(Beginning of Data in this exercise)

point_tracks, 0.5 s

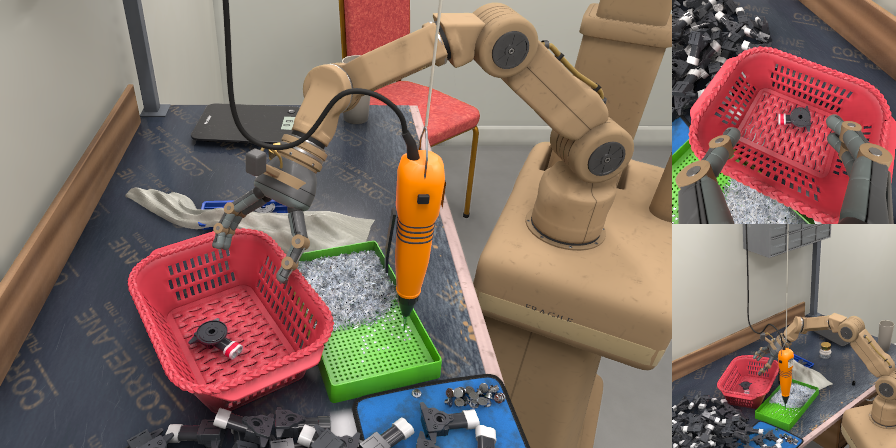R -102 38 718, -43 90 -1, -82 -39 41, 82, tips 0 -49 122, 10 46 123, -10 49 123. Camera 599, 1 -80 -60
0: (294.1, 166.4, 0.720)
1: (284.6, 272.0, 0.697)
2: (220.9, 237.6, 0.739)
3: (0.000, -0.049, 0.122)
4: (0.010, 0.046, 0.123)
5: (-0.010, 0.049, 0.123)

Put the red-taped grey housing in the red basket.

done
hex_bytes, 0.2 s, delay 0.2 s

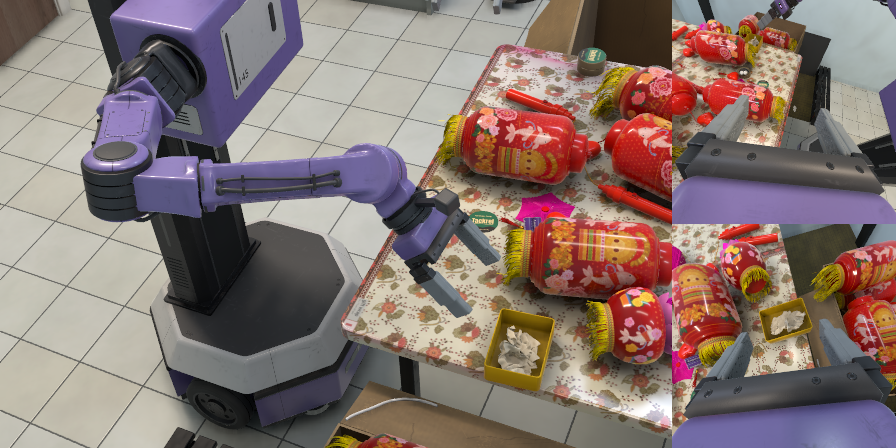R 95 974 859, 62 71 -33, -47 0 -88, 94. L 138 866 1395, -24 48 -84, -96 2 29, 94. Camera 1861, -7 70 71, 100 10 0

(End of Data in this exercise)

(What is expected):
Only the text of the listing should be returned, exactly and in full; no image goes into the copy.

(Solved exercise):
point_tracks, 0.5 s

R -102 38 718, -43 90 -1, -82 -39 41, 82, tips 0 -49 122, 10 46 123, -10 49 123. Camera 599, 1 -80 -60
0: (294.1, 166.4, 0.720)
1: (284.6, 272.0, 0.697)
2: (220.9, 237.6, 0.739)
3: (0.000, -0.049, 0.122)
4: (0.010, 0.046, 0.123)
5: (-0.010, 0.049, 0.123)

Put the red-taped grey housing in the red basket.

done
hex_bytes, 0.2 s, delay 0.2 s

R 95 974 859, 62 71 -33, -47 0 -88, 94. L 138 866 1395, -24 48 -84, -96 2 29, 94. Camera 1861, -7 70 71, 100 10 0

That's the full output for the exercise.